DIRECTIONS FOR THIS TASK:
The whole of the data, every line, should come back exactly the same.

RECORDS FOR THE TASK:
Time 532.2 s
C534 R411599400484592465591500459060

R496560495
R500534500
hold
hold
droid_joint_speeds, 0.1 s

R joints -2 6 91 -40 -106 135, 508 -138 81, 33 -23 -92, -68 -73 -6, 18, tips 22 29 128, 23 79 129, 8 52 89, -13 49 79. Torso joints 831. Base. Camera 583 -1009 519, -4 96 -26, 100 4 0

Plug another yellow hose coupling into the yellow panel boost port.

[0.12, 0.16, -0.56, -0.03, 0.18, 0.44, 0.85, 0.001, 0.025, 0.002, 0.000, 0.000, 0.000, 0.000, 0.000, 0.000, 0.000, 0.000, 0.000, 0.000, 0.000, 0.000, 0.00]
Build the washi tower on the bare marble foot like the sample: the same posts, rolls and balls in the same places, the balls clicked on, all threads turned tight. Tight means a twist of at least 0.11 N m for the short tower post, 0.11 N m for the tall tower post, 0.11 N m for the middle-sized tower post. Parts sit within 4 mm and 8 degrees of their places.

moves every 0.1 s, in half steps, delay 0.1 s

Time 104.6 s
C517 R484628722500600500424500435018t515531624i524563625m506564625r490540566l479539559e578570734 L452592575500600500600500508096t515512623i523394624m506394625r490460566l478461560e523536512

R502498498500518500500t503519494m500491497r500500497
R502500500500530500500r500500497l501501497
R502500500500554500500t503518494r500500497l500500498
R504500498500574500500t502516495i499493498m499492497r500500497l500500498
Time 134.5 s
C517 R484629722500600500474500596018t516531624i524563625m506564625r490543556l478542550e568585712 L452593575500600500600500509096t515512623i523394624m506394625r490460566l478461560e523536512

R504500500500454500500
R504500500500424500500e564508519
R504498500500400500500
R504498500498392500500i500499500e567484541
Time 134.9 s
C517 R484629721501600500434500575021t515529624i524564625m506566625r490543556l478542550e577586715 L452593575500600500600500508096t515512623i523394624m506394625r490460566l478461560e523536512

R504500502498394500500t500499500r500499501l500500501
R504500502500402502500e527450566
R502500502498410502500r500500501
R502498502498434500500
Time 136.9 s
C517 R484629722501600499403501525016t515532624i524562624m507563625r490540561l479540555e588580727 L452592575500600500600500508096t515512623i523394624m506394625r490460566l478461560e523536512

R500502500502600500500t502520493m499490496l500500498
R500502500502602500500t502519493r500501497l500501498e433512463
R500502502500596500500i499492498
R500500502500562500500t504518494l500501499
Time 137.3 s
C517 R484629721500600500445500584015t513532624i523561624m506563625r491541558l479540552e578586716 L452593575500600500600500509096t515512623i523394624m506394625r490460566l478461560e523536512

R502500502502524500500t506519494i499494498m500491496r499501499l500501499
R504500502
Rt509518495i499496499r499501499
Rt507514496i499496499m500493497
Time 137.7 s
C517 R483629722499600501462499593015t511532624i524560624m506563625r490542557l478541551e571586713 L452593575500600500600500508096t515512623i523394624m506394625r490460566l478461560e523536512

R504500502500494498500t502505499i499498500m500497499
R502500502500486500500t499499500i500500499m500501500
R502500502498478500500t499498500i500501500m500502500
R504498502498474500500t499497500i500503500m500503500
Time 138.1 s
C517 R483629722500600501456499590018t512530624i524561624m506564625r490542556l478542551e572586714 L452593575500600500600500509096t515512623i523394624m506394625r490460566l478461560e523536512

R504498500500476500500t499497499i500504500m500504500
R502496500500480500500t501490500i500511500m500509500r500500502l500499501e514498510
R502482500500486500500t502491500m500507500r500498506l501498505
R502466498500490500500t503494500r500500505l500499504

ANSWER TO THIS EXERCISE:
Time 532.2 s
C534 R411599400484592465591500459060

R496560495
R500534500
hold
hold
droid_joint_speeds, 0.1 s

R joints -2 6 91 -40 -106 135, 508 -138 81, 33 -23 -92, -68 -73 -6, 18, tips 22 29 128, 23 79 129, 8 52 89, -13 49 79. Torso joints 831. Base. Camera 583 -1009 519, -4 96 -26, 100 4 0

Plug another yellow hose coupling into the yellow panel boost port.

[0.12, 0.16, -0.56, -0.03, 0.18, 0.44, 0.85, 0.001, 0.025, 0.002, 0.000, 0.000, 0.000, 0.000, 0.000, 0.000, 0.000, 0.000, 0.000, 0.000, 0.000, 0.000, 0.00]
Build the washi tower on the bare marble foot like the sample: the same posts, rolls and balls in the same places, the balls clicked on, all threads turned tight. Tight means a twist of at least 0.11 N m for the short tower post, 0.11 N m for the tall tower post, 0.11 N m for the middle-sized tower post. Parts sit within 4 mm and 8 degrees of their places.

moves every 0.1 s, in half steps, delay 0.1 s

Time 104.6 s
C517 R484628722500600500424500435018t515531624i524563625m506564625r490540566l479539559e578570734 L452592575500600500600500508096t515512623i523394624m506394625r490460566l478461560e523536512

R502498498500518500500t503519494m500491497r500500497
R502500500500530500500r500500497l501501497
R502500500500554500500t503518494r500500497l500500498
R504500498500574500500t502516495i499493498m499492497r500500497l500500498
Time 134.5 s
C517 R484629722500600500474500596018t516531624i524563625m506564625r490543556l478542550e568585712 L452593575500600500600500509096t515512623i523394624m506394625r490460566l478461560e523536512

R504500500500454500500
R504500500500424500500e564508519
R504498500500400500500
R504498500498392500500i500499500e567484541
Time 134.9 s
C517 R484629721501600500434500575021t515529624i524564625m506566625r490543556l478542550e577586715 L452593575500600500600500508096t515512623i523394624m506394625r490460566l478461560e523536512

R504500502498394500500t500499500r500499501l500500501
R504500502500402502500e527450566
R502500502498410502500r500500501
R502498502498434500500
Time 136.9 s
C517 R484629722501600499403501525016t515532624i524562624m507563625r490540561l479540555e588580727 L452592575500600500600500508096t515512623i523394624m506394625r490460566l478461560e523536512

R500502500502600500500t502520493m499490496l500500498
R500502500502602500500t502519493r500501497l500501498e433512463
R500502502500596500500i499492498
R500500502500562500500t504518494l500501499
Time 137.3 s
C517 R484629721500600500445500584015t513532624i523561624m506563625r491541558l479540552e578586716 L452593575500600500600500509096t515512623i523394624m506394625r490460566l478461560e523536512

R502500502502524500500t506519494i499494498m500491496r499501499l500501499
R504500502
Rt509518495i499496499r499501499
Rt507514496i499496499m500493497
Time 137.7 s
C517 R483629722499600501462499593015t511532624i524560624m506563625r490542557l478541551e571586713 L452593575500600500600500508096t515512623i523394624m506394625r490460566l478461560e523536512

R504500502500494498500t502505499i499498500m500497499
R502500502500486500500t499499500i500500499m500501500
R502500502498478500500t499498500i500501500m500502500
R504498502498474500500t499497500i500503500m500503500
Time 138.1 s
C517 R483629722500600501456499590018t512530624i524561624m506564625r490542556l478542551e572586714 L452593575500600500600500509096t515512623i523394624m506394625r490460566l478461560e523536512

R504498500500476500500t499497499i500504500m500504500
R502496500500480500500t501490500i500511500m500509500r500500502l500499501e514498510
R502482500500486500500t502491500m500507500r500498506l501498505
R502466498500490500500t503494500r500500505l500499504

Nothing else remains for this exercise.